Common issues and solutions
- When a small amount of data is imported from the client, the data can be processed
by the database server in a timely manner, but the CPU and disk I/O resources are
underutilized. As a result, the write response time and write transactions per second
(TPS) may not meet your expectations.
Solution: Increase the values of Data Records Per Write and Expected Maximum Concurrency to increase the amount of imported data. The data import performance linearly increases as the amount of imported data increases.
- If the imported table has data skew issues, specific cluster nodes are overloaded
and import performance is reduced. In this case, the CPU and disk I/O resources are
underutilized, and write response time is prolonged. On the Data Modeling Diagnostics
tab of the Diagnostics and Optimization page, the data skew diagnostic results of
the imported table are displayed.
Solution: Redesign the table schema and import the data again. For more information, see Schema design.

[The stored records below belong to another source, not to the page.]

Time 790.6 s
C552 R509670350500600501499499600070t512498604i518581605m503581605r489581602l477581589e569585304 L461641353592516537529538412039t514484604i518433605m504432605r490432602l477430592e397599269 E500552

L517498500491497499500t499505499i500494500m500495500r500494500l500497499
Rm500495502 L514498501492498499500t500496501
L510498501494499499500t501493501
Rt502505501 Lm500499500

Optimize the performance when you use a program and JDBC to import data
Optimize the client
- Batch data import from the client
- When you use a program and Java Database Connectivity (JDBC) to import data, we recommend that you batch import data to reduce network and connection overheads. Do not import a single record of data unless special requirements apply.

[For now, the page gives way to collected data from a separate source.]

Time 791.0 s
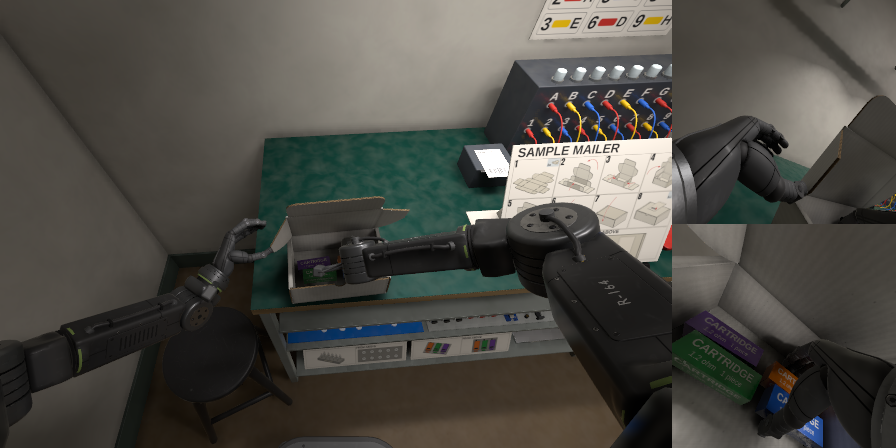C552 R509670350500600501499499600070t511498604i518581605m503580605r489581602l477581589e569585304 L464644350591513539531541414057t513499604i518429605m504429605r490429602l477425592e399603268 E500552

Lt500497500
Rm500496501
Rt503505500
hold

- We recommend that you import 2,048 data records per batch. If the size of a single data record reaches hundreds of KB, we recommend that you import no more than 8 MB of data per batch. You can calculate the optimal number of data records per batch by dividing 8 MB by the size of a single data record. A large amount of data imported per batch may cause high memory usage on frontend nodes and reduce the import performance.
- Concurrency configurations of the client
- When you import data from the client, we recommend that you concurrently import data because a single process cannot fully utilize system resources and the batch operations on the client slow down the import speed. You can accelerate data import by using the concurrency policy.
- The concurrency capability is determined by the number of batches, data sources, and workloads of the host where the client is located. We recommend that you find an appropriate concurrency capability by testing. For example, if the import performance cannot meet your expectations, you can double the number of concurrent processes. If the import speed decreases, you can gradually decrease the number of concurrent processes.
Common issues and solutions
- Make sure that the data source can produce data at a high speed. If the data comes from other systems or files, check the client for output bottlenecks.
- Make sure that data can be processed at a high speed. Check whether data can be synchronously produced and consumed and make sure that sufficient amount of data is waiting to be imported to AnalyticDB MySQL.
- While ensuring that the host where the client is located has appropriate workloads, check the CPU utilization or disk I/O usage to determine whether system resources are sufficient.